Ethereum’s native token, Ether (ETH), could grow 35% against Bitcoin (BTC) this year, reaching 0.1 BTC for the first time since 2018, forming a classic bullish continuation pattern.
Ethereum price must break the major resistance first
The pattern, dubbed an ascending triangle, forms when the price fluctuates within a range defined by an ascending trendline support and horizontal trendline resistance. It usually resolves after the price breaks out in the direction of its previous trend.
On the weekly chart, the ETH/BTC pair has been charting an upward pattern since May 2021. The Ethereum token is seeing a break above the horizontal trend line resistance of the pattern near 0.0776 BTC. A break of this level may lead the price to the maximum height of the triangle.
In other words, the ETH/BTC pair could reach the next major resistance level at 0.1 BTC in 2023, or 35% of the current price levels.
However, it is important to note that ETH/BTC has attempted to breach the triangle resistance trendline eight times since May 2021. The attempts included two major breaches in November 2021 and September 2022 as the pair gained 14% and 9%, respectively.

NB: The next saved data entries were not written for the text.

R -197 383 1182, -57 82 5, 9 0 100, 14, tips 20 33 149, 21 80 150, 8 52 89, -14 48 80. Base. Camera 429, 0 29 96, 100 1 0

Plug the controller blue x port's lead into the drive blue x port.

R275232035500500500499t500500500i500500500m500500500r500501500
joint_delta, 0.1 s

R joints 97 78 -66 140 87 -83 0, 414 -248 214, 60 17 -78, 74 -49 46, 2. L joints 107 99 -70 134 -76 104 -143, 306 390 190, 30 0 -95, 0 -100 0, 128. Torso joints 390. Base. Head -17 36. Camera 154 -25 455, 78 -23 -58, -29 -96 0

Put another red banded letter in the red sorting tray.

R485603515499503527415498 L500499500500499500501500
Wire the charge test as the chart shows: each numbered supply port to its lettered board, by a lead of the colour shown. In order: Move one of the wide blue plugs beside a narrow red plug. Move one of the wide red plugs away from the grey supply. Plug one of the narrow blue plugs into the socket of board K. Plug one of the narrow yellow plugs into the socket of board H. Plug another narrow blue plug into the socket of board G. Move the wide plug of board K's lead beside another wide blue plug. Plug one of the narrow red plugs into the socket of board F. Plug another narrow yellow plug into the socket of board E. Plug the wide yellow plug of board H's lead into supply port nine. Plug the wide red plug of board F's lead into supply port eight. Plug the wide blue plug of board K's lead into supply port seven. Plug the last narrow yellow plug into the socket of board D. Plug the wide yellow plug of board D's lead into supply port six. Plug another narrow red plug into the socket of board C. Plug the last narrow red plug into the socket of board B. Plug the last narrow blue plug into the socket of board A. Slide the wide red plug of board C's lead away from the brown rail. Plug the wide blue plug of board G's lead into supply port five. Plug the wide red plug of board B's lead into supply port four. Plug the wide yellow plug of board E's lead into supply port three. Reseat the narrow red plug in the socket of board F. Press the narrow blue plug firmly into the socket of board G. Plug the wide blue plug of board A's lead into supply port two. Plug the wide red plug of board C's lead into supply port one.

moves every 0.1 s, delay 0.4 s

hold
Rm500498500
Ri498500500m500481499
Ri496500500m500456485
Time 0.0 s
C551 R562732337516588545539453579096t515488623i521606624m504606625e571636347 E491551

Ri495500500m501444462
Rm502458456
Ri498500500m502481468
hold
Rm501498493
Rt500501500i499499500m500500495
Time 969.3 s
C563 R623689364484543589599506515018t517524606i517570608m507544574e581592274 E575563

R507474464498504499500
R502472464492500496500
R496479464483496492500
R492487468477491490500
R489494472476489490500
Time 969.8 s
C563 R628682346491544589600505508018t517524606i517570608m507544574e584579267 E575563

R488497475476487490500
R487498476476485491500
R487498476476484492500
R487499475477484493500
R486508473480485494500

Both rally failed in the range of 0.082 to 0.085 BTC, followed by severe price corrections that sent ETH/BTC back into the triangle range. Given this multi-year hurdle, the pair could face heavy resistance within the 0.082-0.085 BTC range even if it breaks above the triangle.
Such a move would risk ETH falling towards the triangle support, which coincides with the 50-week exponential moving average (50-week exponential moving average), which is represented by the red line on the above chart, near 0.070 BTC, i.e. approximately 6% less than the current one. One – price levels.

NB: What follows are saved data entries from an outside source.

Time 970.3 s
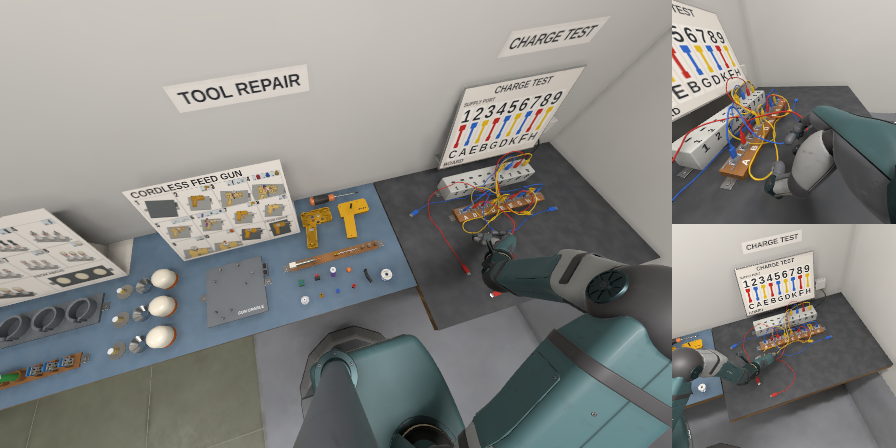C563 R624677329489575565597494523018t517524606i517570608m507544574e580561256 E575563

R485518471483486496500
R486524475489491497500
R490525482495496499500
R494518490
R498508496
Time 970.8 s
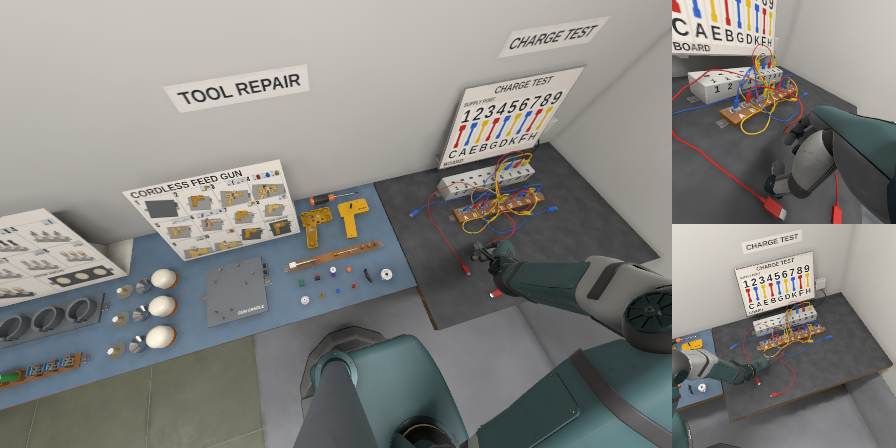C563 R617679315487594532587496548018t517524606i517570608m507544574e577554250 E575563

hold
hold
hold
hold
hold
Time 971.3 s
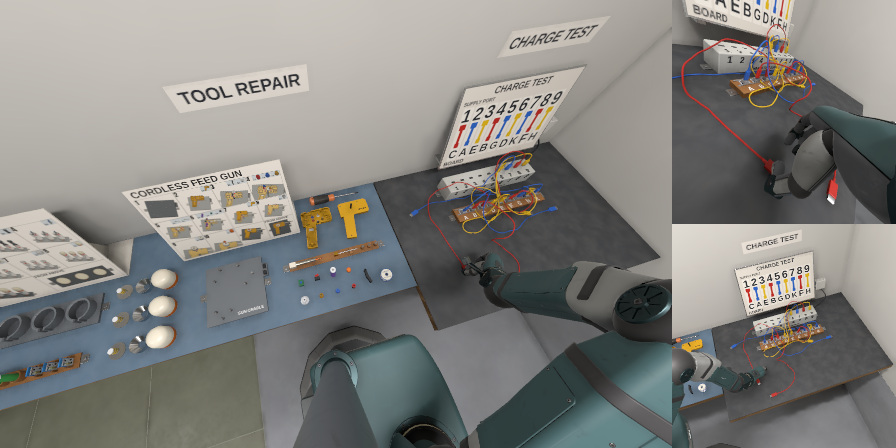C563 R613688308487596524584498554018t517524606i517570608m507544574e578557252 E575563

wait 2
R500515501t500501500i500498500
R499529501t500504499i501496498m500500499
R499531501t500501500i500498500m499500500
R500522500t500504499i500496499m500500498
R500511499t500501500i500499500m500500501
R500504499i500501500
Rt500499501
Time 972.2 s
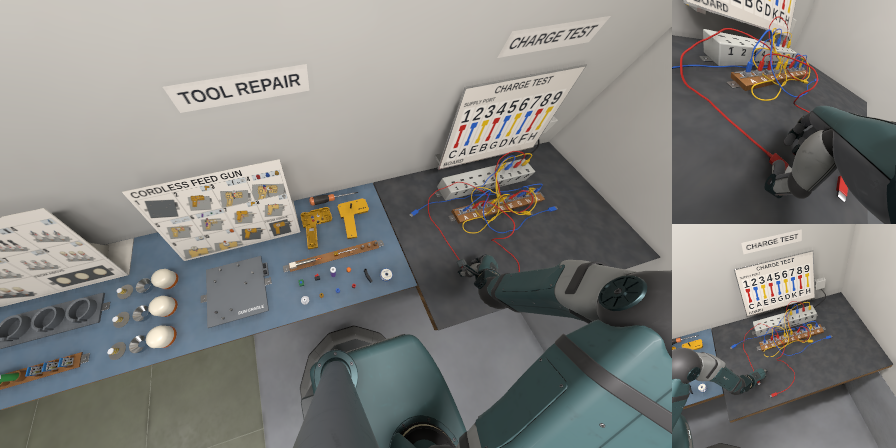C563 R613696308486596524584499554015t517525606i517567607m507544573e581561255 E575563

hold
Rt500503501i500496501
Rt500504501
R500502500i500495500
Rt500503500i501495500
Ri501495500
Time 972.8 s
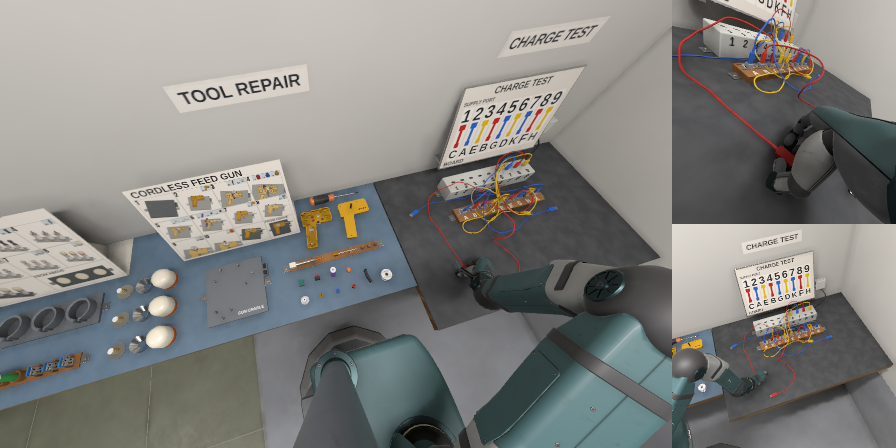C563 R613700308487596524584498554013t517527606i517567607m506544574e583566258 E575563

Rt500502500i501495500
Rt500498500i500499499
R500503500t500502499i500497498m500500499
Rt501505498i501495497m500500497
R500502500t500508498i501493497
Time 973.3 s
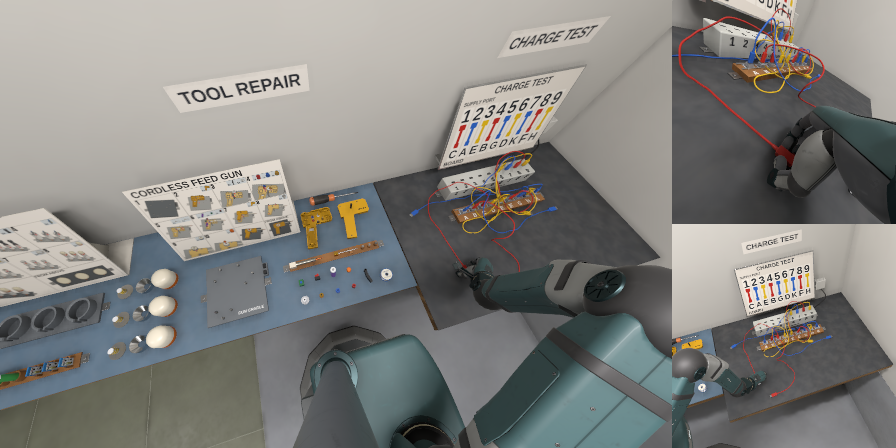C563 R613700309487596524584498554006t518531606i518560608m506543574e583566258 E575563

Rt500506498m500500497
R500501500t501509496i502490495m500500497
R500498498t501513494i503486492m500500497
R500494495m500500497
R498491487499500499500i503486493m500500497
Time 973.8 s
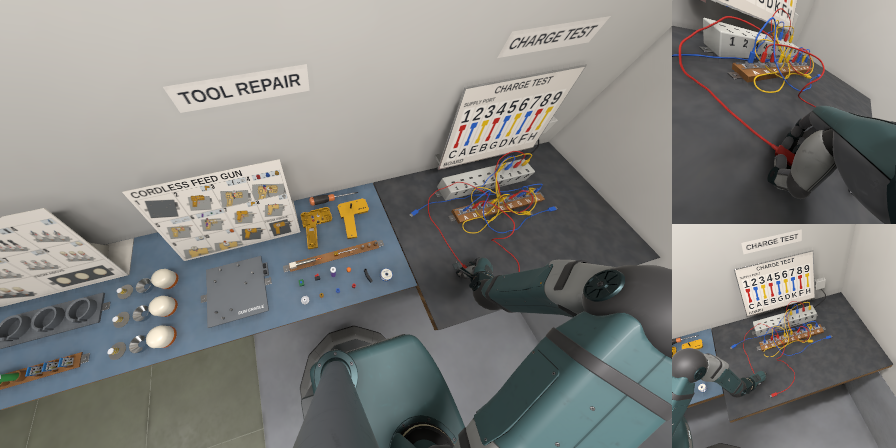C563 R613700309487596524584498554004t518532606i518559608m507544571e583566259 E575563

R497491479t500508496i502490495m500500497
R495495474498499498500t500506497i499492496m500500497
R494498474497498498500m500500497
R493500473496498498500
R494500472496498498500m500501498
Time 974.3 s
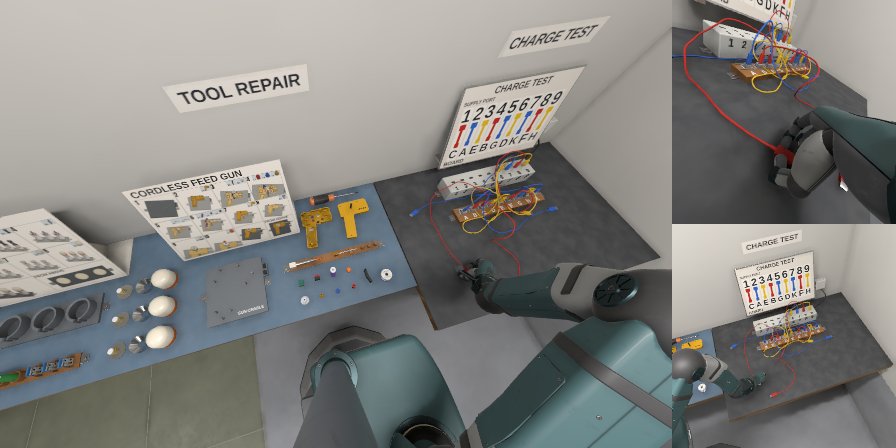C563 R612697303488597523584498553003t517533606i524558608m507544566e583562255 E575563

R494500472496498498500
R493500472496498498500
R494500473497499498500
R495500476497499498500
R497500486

Listing the “deflation” of ETH
A bullish setup for Ether vs Bitcoin is emerging as ETH’s dominance against other crypto assets has doubled in recent years.
Notably, the market capitalization of ETH rose to approximately 20.5% of the total crypto market valuation in January 2023 from around 10% in December 2020 when the Ethereum network began its proof-of-work (PoW) to proof-of-stake (PoS) transition with the launch of a dedicated smart contract. for staking.

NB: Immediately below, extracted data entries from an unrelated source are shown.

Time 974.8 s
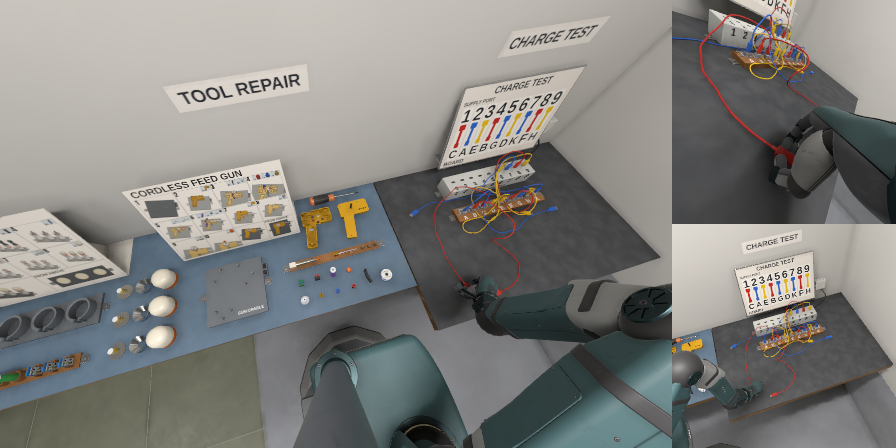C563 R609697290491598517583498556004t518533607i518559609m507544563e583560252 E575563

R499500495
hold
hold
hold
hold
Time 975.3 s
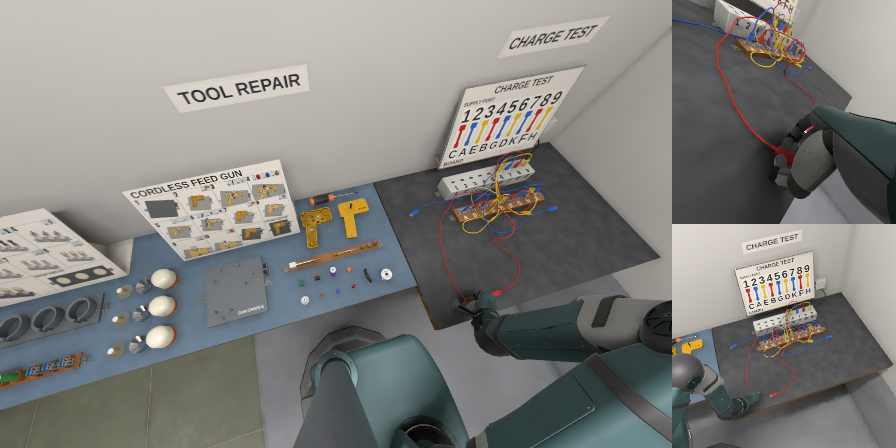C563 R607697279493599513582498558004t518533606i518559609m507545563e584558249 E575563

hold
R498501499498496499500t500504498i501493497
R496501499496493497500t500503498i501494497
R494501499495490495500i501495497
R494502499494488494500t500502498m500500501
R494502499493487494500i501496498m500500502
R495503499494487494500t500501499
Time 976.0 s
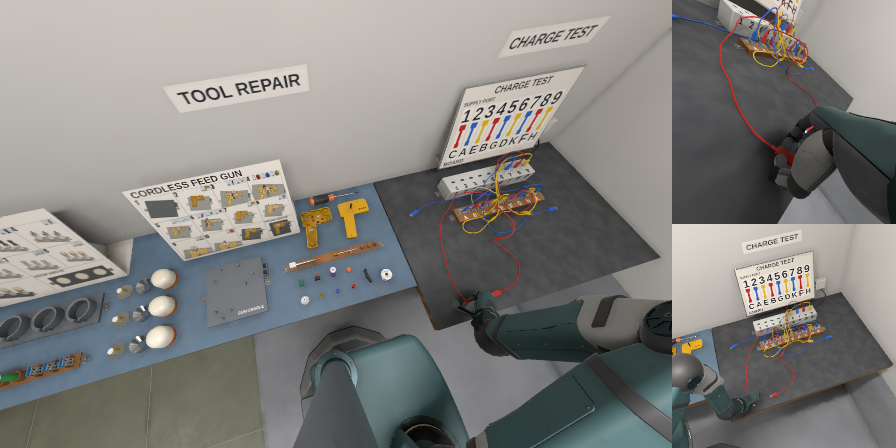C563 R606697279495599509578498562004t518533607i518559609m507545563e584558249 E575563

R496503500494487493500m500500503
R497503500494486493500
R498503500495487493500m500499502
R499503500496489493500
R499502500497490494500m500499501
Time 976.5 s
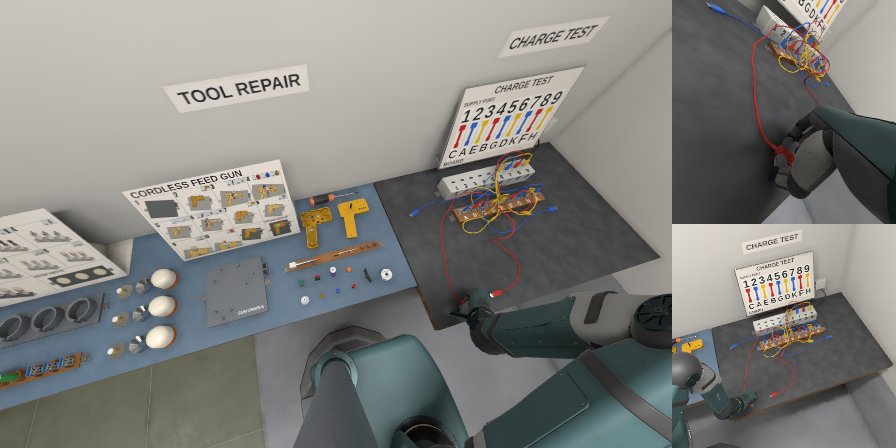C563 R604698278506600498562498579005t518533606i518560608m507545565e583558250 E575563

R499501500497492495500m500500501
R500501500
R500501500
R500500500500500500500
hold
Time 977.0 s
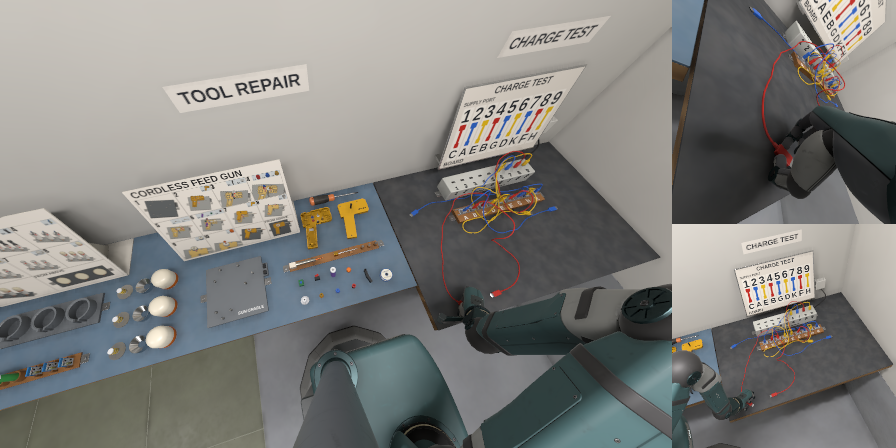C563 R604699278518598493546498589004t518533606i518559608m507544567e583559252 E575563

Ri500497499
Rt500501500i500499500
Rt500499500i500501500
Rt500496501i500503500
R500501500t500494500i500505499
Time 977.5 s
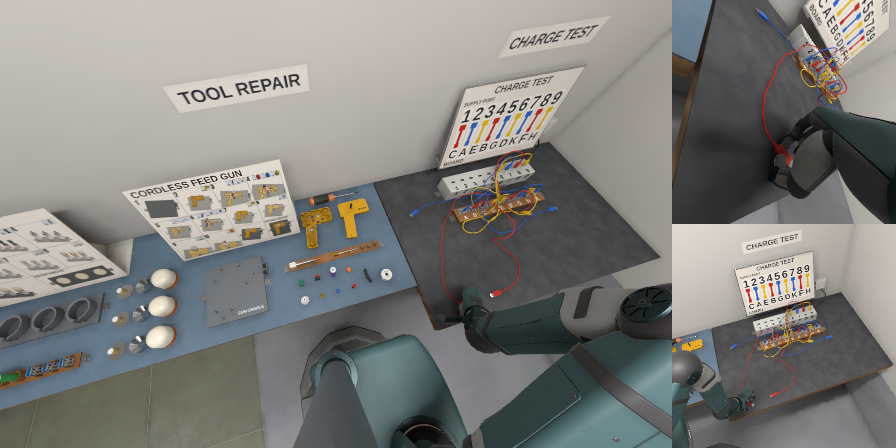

The acquisition of the PoS blockchain has brought two major changes to the Ethereum economy. First, users temporarily lock a portion of their Ether holdings into an Ethereum PoS smart contract to get a payout. And secondly, the Ethereum network is starting to burn off some transaction fees.
Both changes had a deflationary effect on aggregate supply. As a result, the Ethereum network now regularly produces fewer Ether tokens that are withdrawn from circulation, theoretically making ETH a “deflationary” asset.

The price of ETH/BTC has grown by nearly 250% since December 2020, although it is down nearly 50% from its all-time highs in 2017.
This article does not contain investment advice or recommendations. Every investment and trading move involves risk, and readers should do their own research when making a decision.